La deuxième raison c’est qu’aujourd’hui le digital drive pratiquement tout. Même si le digital n’a évidemment pas la force de frappe de la télévision, pour les annonceurs plus petits ou moins avertis, ça coûte moins cher que d’investir dans un média comme la télévision, même si bien sûr dans les faits ce n’est absolument pas comparable en termes d’exposition et d’impact.
Aujourd’hui le digital capte une part importante des investissements publicitaires pas forcément en valeur mais certainement en volume. Il y a de ce fait même, un gros travail de pédagogie commercial à faire.
Pensez-vous que le marché va repartir à la hausse en 2024 ?

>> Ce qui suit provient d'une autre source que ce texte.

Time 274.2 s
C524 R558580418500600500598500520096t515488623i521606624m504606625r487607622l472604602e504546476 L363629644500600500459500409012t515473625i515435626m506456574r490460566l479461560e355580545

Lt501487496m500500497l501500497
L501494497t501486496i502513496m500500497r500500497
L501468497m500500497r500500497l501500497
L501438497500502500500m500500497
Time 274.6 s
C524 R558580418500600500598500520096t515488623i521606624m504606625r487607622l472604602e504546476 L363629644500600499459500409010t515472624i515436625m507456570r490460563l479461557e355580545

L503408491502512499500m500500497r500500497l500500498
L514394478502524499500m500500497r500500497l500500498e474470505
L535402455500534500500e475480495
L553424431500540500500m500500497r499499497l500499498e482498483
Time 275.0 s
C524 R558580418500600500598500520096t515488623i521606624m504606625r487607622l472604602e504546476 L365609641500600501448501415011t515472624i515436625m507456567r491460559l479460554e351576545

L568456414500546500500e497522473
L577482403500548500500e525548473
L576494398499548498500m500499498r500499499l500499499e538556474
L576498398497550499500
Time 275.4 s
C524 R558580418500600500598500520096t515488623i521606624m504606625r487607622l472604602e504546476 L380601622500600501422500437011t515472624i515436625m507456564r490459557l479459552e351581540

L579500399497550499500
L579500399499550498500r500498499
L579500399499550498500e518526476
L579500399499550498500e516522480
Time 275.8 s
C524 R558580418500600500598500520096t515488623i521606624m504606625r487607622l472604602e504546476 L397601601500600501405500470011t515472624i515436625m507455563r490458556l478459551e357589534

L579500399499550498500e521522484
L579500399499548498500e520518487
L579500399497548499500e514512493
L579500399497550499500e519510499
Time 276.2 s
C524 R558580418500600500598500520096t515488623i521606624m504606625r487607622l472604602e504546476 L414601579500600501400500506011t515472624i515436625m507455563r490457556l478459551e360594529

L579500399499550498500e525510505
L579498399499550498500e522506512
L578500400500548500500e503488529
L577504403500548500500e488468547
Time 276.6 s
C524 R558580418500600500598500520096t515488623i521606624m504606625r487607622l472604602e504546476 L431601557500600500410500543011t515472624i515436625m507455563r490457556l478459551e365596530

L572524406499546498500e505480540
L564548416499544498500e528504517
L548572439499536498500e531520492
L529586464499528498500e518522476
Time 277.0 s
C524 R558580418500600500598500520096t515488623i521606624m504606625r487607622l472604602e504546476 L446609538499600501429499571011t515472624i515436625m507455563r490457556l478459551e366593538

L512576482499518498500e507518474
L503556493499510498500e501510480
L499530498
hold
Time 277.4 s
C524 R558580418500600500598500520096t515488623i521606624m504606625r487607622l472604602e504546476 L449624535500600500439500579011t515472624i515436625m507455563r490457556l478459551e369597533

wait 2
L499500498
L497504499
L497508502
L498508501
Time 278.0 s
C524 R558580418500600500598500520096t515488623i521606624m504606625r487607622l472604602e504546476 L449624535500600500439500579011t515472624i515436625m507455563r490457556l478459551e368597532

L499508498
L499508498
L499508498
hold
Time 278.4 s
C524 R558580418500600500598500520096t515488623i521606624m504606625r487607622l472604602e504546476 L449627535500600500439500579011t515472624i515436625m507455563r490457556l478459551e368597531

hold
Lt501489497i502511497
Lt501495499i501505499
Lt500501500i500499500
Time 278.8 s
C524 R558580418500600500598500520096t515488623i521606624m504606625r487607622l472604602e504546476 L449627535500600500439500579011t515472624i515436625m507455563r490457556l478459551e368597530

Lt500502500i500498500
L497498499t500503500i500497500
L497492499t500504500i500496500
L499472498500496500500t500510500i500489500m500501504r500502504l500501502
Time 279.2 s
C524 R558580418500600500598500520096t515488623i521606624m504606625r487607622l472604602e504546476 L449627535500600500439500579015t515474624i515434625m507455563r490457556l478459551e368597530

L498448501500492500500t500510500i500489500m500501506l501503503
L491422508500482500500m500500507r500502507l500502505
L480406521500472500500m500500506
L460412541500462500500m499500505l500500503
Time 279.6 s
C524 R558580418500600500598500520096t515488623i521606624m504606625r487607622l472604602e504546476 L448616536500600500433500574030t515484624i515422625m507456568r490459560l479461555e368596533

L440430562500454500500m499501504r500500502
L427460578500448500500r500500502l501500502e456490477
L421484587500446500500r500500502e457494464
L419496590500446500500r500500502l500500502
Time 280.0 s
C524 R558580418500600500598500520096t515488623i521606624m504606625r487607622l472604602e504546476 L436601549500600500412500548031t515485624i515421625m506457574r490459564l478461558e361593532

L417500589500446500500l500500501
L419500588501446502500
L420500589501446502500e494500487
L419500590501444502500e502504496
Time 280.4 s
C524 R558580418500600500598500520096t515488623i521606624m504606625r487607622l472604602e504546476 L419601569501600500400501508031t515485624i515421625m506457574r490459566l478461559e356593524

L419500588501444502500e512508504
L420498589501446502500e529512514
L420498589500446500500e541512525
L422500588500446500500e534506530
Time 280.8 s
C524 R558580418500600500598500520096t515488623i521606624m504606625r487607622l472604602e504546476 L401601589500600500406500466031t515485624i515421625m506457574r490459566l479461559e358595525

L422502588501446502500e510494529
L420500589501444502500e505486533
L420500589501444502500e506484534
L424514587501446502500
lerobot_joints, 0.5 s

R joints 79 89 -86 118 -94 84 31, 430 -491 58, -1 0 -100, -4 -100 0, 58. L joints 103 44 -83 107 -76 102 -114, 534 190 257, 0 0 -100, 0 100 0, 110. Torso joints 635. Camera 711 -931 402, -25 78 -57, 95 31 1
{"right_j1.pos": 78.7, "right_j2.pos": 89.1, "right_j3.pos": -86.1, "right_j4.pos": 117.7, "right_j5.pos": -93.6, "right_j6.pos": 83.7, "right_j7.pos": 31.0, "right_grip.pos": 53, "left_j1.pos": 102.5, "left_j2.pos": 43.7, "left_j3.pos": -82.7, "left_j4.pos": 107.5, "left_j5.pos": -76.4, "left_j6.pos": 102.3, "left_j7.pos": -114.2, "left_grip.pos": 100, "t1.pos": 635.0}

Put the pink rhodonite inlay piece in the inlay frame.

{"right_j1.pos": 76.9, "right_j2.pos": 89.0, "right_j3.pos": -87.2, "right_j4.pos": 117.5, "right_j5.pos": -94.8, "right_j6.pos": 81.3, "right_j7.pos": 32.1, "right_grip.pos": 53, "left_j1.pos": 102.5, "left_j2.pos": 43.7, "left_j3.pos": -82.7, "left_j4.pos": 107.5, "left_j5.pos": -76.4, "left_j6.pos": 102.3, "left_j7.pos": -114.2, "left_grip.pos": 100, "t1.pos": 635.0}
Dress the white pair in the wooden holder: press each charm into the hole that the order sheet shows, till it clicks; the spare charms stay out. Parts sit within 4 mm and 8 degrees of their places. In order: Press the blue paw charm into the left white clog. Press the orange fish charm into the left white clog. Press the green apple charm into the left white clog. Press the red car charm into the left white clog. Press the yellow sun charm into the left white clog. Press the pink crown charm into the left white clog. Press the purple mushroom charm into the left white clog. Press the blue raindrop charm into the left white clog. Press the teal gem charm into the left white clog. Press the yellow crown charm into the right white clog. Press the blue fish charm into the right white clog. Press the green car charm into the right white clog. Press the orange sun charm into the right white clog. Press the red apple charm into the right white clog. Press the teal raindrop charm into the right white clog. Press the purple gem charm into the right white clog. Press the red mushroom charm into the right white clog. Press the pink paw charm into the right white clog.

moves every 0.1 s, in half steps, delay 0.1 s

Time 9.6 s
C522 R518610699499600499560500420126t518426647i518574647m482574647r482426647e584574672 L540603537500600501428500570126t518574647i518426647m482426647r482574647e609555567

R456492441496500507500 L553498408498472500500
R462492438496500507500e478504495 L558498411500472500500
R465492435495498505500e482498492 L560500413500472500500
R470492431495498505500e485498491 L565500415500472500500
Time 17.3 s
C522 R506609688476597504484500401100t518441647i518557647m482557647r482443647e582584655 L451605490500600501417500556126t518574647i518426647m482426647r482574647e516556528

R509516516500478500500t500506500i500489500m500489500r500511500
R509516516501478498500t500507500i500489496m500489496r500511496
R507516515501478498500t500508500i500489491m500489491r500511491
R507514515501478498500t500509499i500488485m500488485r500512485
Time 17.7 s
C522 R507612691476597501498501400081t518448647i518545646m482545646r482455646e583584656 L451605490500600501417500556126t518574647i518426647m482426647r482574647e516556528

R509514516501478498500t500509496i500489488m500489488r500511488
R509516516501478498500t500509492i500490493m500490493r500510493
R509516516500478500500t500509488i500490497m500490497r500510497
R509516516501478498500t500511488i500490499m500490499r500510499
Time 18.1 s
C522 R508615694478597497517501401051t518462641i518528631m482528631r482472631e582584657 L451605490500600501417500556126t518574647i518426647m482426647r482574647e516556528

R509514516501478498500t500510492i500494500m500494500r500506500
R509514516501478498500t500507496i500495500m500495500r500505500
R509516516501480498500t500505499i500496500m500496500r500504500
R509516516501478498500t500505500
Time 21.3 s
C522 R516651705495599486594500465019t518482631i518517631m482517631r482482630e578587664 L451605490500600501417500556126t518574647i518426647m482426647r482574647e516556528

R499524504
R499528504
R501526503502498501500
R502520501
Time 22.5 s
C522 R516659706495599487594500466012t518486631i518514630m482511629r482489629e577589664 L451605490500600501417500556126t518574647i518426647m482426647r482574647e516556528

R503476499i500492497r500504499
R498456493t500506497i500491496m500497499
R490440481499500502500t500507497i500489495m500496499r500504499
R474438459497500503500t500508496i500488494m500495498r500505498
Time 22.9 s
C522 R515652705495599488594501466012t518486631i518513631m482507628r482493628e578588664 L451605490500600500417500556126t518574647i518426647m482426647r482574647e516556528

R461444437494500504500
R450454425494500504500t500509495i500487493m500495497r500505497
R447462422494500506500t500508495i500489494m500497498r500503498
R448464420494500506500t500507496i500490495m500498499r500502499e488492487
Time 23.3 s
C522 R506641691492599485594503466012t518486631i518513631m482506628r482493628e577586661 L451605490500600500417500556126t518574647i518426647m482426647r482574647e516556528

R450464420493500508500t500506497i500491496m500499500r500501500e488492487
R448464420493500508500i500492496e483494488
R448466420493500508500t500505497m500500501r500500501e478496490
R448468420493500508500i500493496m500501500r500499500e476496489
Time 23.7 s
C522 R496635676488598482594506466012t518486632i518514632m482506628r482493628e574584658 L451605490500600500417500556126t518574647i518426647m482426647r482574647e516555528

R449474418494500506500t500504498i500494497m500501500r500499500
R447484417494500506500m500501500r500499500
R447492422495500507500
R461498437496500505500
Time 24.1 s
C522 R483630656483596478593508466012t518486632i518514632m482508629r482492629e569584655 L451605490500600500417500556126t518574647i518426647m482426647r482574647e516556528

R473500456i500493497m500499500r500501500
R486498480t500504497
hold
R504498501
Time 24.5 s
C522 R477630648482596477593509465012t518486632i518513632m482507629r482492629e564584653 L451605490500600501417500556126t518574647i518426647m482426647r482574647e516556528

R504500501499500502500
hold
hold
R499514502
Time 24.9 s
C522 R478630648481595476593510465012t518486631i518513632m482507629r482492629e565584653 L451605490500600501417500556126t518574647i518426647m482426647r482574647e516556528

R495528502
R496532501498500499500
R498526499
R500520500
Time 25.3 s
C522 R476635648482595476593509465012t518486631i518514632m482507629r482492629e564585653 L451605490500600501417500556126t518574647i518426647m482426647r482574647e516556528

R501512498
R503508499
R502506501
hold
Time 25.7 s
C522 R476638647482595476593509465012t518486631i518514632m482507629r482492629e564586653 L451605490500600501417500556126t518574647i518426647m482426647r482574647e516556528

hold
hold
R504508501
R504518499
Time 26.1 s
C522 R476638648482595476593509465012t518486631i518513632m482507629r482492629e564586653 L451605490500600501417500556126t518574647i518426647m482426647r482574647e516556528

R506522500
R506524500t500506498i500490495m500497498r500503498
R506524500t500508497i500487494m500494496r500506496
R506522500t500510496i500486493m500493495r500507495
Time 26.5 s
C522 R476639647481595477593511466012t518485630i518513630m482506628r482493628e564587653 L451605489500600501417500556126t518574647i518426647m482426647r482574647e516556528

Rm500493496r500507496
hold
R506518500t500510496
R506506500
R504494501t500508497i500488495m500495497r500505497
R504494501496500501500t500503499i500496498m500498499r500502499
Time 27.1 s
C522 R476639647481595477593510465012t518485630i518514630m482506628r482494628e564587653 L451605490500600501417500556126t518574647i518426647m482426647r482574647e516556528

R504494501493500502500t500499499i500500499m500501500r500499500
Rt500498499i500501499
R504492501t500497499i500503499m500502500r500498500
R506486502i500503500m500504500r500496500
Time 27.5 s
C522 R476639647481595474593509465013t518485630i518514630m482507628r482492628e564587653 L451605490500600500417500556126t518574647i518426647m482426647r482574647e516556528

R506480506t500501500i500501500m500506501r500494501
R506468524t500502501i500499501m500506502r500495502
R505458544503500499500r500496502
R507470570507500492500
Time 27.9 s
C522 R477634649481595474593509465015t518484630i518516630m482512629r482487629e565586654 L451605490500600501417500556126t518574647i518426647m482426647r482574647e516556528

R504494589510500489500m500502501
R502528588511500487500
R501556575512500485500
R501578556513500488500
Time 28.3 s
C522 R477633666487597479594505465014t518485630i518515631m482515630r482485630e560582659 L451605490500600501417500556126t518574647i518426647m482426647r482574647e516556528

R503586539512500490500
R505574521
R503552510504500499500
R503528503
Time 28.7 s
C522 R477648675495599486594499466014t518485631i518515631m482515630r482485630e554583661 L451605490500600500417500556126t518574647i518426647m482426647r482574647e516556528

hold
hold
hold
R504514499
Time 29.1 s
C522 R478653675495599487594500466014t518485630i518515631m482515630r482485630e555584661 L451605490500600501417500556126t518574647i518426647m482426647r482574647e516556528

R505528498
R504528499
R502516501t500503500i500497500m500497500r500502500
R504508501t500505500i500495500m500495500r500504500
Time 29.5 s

Personnellement je ne pense pas que ça puisse évoluer de façon notable.
D’autant plus que nous avons eu la CAN 2023 et que beaucoup d’annonceurs – à tort ou à raison – ont utilisé une part conséquente de leur budget pour communiquer lors de la CAN. C’était un évènement national très important mais beaucoup de parts de voix ont été noyées parmi celle des plus gros annonceurs.
Est-ce que finalement cela ne justifie pas, du point de vue des chaines, de mettre beaucoup d’argent dans un évènement ponctuel plutôt que de se concentrer sur des programmes qui cartonnent, mais dans les annonceurs, ne profitent pas ?
C’est une vraie question, mais dans les faits les annonceurs ont besoin de communiquer pratiquement tous les jours de l’année pour faire connaitre leurs offres promotionnelles structurantes ou leurs positionnements et en tant que media de masse nous devons les accompagner dans cette exigence.
Les budgets des annonceurs ne vont pas augmenter d’eux même drastiquement, c’est aux chaînes d’être plus créatives pour les convaincre.
Nous sommes dans une période charnière où il faut clairement réinventer le métier. Les chaines de télévision privées sont jeunes, nous allons trouver nos chemins et nous imposer face aux chaines internationales et/ou plus établies.
Il n’y a pas encore de consensus sur la mesure de l’audience. Quel est votre point de vue sur le sujet ?
Médiamétrie, l’agence émettrice de cette audience, est l’un des leaders mondiaux du secteur et est une référence auprès de nombreuses multinationales présentes dans notre pays. En Côte d’Ivoire, ses mesures d’audience se sont affinées au fil du temps sur deux points : une taille plus grande de l’échantillonnage et un plus grand nombre de localités.
Ceci dit, il reste important que la mesure d’audience soit consensuelle. Il y a une initiative de du Ministère de la communication pour créer un cadre d’échanges, mais malheureusement ça ne va pas assez vite.
Les mesures d’audience sont vitales pour tous parce qu’elles apportent de la rationalité, elles valident nos stratégies et font connaitre nos performances surtout en tant que chaines locales jeunes. Elles donnent une boussole fiable à tous les annonceurs et au Grand public.